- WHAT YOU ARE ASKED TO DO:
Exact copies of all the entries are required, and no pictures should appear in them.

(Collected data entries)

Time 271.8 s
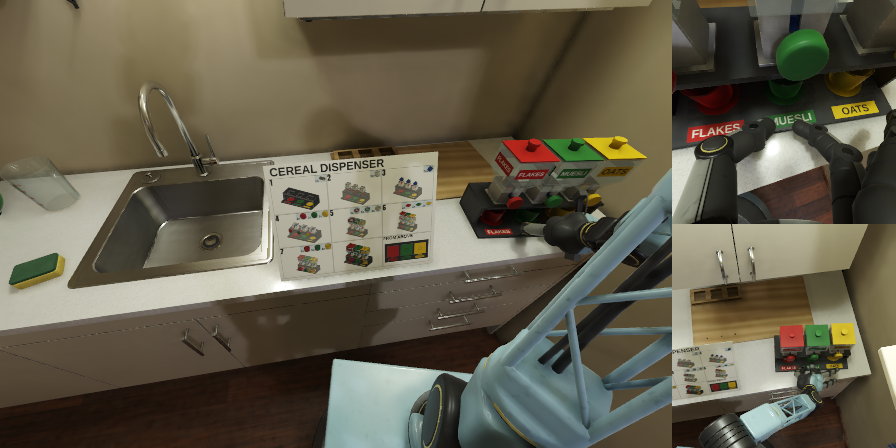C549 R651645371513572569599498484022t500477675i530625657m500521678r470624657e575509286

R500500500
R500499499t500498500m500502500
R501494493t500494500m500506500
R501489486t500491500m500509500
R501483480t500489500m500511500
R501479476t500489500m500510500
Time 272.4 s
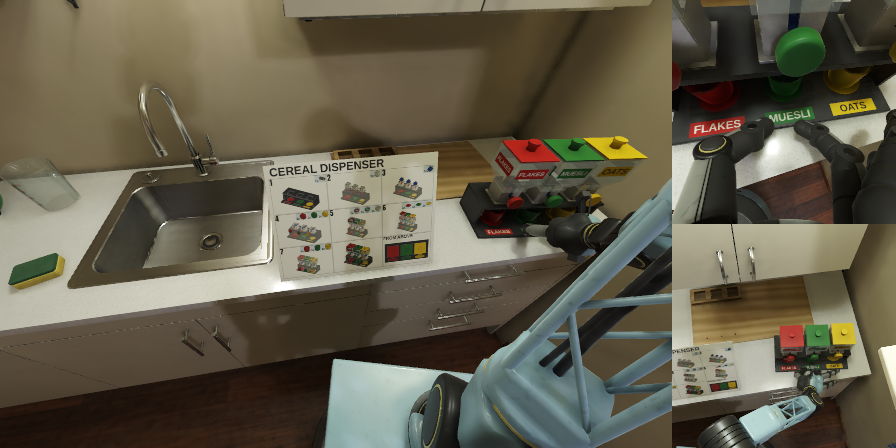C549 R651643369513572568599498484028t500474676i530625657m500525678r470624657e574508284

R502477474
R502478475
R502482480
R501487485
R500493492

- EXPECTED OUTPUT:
Time 271.8 s
C549 R651645371513572569599498484022t500477675i530625657m500521678r470624657e575509286

R500500500
R500499499t500498500m500502500
R501494493t500494500m500506500
R501489486t500491500m500509500
R501483480t500489500m500511500
R501479476t500489500m500510500
Time 272.4 s
C549 R651643369513572568599498484028t500474676i530625657m500525678r470624657e574508284

R502477474
R502478475
R502482480
R501487485
R500493492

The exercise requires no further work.